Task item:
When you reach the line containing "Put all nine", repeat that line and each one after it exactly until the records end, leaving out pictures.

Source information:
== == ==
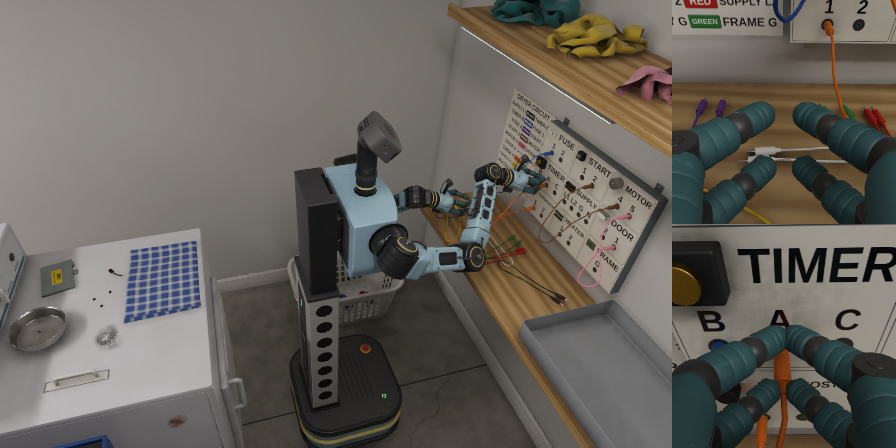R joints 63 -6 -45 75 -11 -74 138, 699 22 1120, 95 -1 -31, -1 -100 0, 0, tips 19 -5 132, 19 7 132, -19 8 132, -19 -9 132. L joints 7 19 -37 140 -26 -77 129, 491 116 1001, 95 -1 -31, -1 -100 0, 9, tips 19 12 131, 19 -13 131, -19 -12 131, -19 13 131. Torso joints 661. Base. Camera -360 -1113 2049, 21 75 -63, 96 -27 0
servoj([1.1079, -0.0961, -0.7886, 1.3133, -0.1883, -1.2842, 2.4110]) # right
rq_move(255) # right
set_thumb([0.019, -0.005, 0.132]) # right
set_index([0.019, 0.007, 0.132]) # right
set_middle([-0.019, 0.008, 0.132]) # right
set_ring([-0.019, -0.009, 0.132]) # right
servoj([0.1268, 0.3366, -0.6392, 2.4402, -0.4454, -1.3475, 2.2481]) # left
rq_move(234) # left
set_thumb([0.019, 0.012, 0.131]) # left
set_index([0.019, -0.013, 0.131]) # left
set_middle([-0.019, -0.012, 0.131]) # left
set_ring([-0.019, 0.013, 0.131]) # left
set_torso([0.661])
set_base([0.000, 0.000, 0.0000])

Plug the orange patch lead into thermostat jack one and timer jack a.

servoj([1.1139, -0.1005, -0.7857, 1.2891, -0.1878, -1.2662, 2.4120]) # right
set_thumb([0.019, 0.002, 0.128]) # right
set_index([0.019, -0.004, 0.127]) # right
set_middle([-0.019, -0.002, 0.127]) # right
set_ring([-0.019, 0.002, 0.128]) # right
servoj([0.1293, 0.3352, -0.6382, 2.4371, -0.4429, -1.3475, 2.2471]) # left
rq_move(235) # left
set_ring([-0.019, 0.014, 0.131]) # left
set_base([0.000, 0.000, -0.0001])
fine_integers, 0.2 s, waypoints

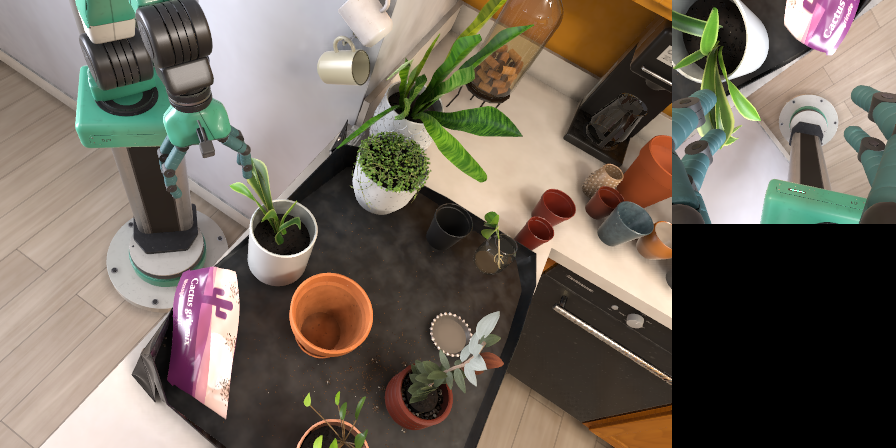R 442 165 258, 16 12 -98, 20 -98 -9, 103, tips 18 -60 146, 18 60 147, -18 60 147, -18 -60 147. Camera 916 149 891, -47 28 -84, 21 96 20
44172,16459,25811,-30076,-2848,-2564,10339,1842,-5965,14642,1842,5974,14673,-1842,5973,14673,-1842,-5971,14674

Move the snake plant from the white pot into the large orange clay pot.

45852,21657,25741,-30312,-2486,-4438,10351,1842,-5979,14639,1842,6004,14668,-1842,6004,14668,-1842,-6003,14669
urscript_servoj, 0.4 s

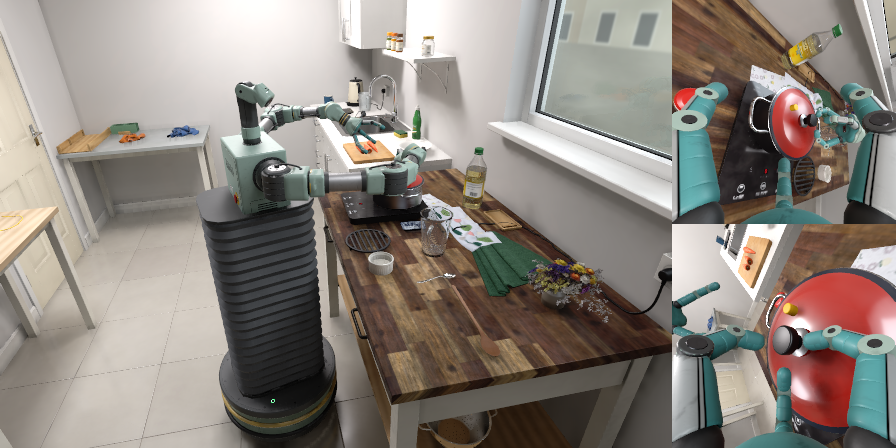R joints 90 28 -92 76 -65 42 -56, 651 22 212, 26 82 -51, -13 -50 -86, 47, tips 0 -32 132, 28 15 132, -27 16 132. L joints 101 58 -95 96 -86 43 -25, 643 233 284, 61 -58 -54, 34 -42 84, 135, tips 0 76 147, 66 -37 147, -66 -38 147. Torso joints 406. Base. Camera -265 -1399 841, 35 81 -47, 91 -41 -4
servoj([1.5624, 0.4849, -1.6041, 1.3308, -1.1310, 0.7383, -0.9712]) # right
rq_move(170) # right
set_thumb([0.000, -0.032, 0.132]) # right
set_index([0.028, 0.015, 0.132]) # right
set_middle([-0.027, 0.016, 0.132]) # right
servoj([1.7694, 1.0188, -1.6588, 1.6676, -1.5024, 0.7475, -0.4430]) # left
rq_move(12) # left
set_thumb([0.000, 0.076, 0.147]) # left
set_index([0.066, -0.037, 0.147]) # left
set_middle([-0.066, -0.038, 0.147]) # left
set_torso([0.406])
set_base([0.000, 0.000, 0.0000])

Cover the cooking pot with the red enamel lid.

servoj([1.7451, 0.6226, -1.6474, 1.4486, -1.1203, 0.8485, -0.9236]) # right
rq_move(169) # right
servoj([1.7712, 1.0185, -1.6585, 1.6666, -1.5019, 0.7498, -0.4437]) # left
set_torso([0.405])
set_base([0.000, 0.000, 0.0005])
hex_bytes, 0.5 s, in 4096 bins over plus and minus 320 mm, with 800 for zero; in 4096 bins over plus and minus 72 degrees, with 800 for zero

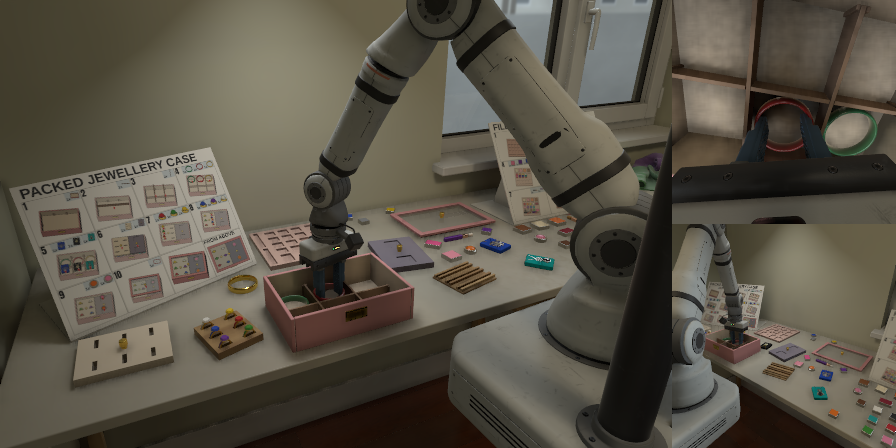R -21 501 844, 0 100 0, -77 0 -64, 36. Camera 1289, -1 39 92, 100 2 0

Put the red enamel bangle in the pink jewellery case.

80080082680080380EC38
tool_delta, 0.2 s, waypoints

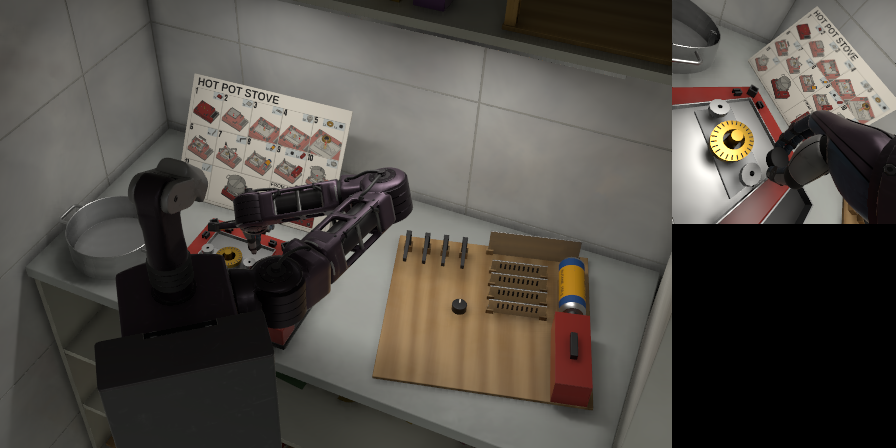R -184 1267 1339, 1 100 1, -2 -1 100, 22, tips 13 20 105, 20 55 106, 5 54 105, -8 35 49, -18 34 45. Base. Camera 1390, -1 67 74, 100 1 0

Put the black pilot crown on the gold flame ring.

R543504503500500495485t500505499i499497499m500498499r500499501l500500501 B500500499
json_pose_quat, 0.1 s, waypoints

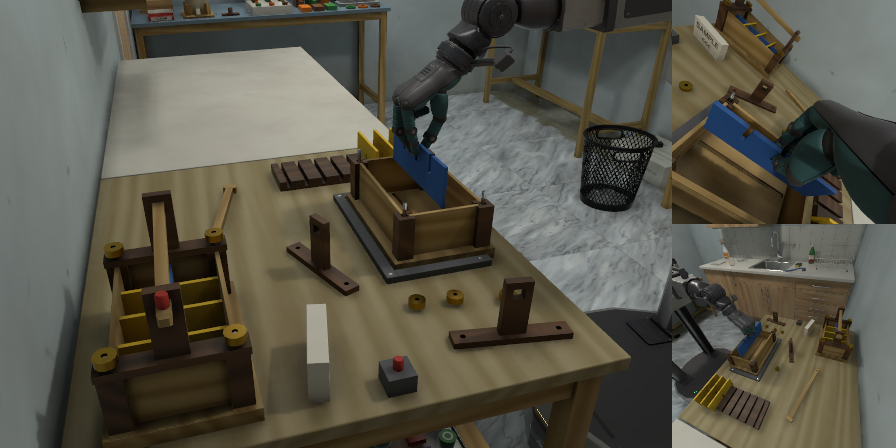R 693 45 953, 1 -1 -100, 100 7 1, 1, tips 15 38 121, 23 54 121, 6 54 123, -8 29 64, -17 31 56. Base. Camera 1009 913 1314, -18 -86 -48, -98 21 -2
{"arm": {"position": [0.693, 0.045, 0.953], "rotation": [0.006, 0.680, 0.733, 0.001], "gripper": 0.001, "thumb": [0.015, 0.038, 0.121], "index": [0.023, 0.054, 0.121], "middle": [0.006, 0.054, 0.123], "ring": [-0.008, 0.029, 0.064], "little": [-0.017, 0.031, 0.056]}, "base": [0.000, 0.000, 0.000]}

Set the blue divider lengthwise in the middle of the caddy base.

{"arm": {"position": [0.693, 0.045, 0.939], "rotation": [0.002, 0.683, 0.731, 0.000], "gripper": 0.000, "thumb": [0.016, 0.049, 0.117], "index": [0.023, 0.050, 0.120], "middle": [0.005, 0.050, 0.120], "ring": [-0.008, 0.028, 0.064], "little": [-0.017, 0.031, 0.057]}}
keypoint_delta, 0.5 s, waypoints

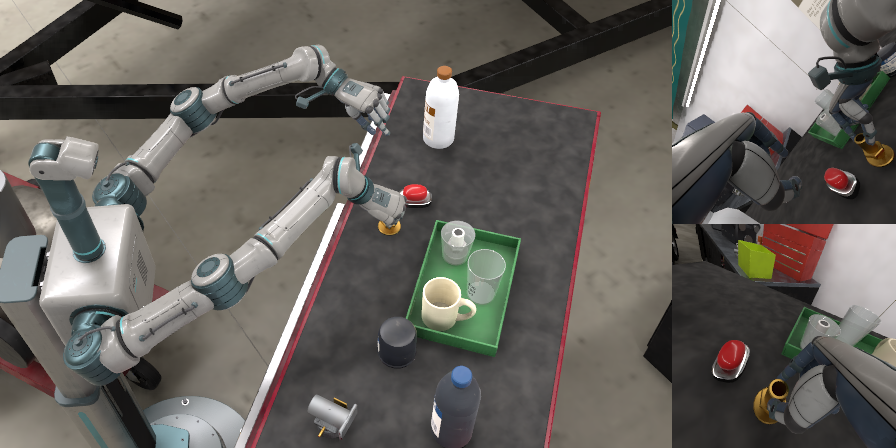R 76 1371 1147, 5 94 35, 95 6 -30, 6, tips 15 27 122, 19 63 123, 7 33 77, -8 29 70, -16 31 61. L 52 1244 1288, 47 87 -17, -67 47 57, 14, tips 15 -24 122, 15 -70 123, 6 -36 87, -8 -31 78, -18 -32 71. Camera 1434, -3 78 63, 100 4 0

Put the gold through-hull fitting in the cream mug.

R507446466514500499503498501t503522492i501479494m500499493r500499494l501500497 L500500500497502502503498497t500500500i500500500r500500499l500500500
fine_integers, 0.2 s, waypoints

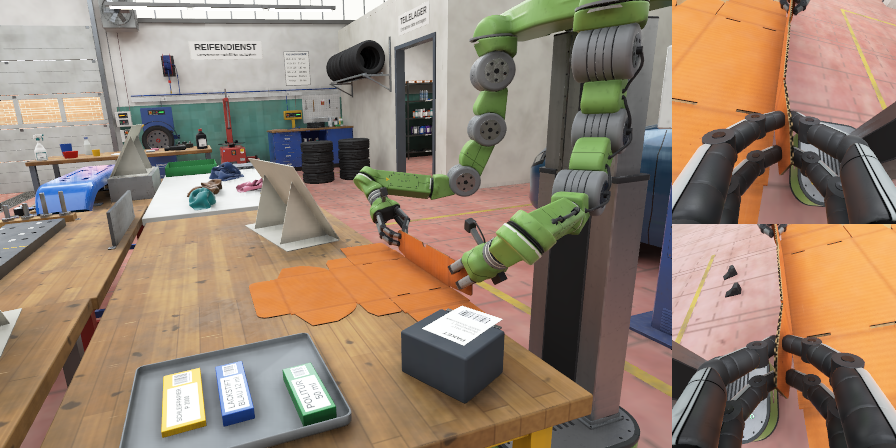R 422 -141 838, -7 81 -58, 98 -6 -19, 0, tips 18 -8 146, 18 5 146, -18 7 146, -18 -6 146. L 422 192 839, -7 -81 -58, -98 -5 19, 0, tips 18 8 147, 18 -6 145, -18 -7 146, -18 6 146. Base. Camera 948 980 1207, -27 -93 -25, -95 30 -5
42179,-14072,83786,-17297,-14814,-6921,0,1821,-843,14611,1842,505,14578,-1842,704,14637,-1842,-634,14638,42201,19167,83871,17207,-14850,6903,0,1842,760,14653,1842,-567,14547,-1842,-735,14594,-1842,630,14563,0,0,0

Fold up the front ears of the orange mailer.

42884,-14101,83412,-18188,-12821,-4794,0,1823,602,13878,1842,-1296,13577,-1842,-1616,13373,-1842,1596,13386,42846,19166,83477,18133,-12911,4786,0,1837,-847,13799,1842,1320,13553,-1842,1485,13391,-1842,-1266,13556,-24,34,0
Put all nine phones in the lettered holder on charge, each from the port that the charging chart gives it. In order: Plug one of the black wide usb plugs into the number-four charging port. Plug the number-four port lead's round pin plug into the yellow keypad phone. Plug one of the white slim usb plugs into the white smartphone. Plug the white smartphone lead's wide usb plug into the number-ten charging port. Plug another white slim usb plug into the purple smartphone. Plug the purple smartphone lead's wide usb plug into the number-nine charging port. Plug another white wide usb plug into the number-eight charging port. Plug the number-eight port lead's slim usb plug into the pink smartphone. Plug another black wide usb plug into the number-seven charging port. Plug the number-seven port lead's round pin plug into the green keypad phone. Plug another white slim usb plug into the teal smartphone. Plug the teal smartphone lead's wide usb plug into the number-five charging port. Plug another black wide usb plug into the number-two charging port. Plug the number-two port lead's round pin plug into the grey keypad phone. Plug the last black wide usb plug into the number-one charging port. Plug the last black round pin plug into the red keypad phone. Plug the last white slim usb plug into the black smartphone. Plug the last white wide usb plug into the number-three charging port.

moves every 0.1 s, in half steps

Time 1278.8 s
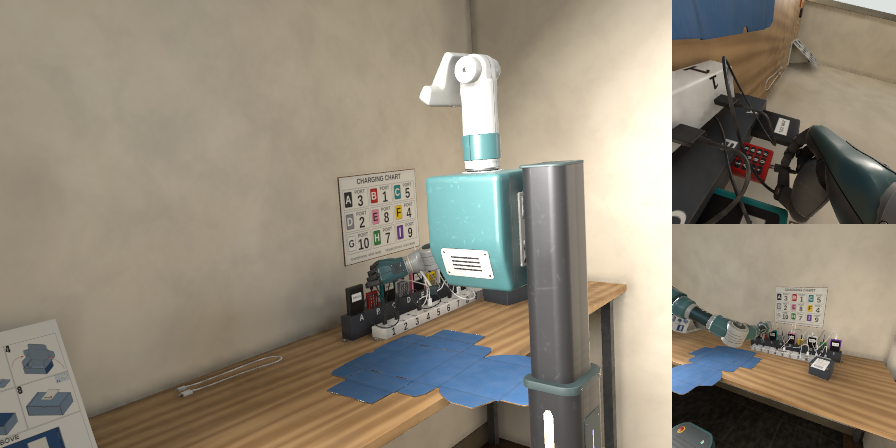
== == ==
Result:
Put all nine phones in the lettered holder on charge, each from the port that the charging chart gives it. In order: Plug one of the black wide usb plugs into the number-four charging port. Plug the number-four port lead's round pin plug into the yellow keypad phone. Plug one of the white slim usb plugs into the white smartphone. Plug the white smartphone lead's wide usb plug into the number-ten charging port. Plug another white slim usb plug into the purple smartphone. Plug the purple smartphone lead's wide usb plug into the number-nine charging port. Plug another white wide usb plug into the number-eight charging port. Plug the number-eight port lead's slim usb plug into the pink smartphone. Plug another black wide usb plug into the number-seven charging port. Plug the number-seven port lead's round pin plug into the green keypad phone. Plug another white slim usb plug into the teal smartphone. Plug the teal smartphone lead's wide usb plug into the number-five charging port. Plug another black wide usb plug into the number-two charging port. Plug the number-two port lead's round pin plug into the grey keypad phone. Plug the last black wide usb plug into the number-one charging port. Plug the last black round pin plug into the red keypad phone. Plug the last white slim usb plug into the black smartphone. Plug the last white wide usb plug into the number-three charging port.

moves every 0.1 s, in half steps

Time 1278.8 s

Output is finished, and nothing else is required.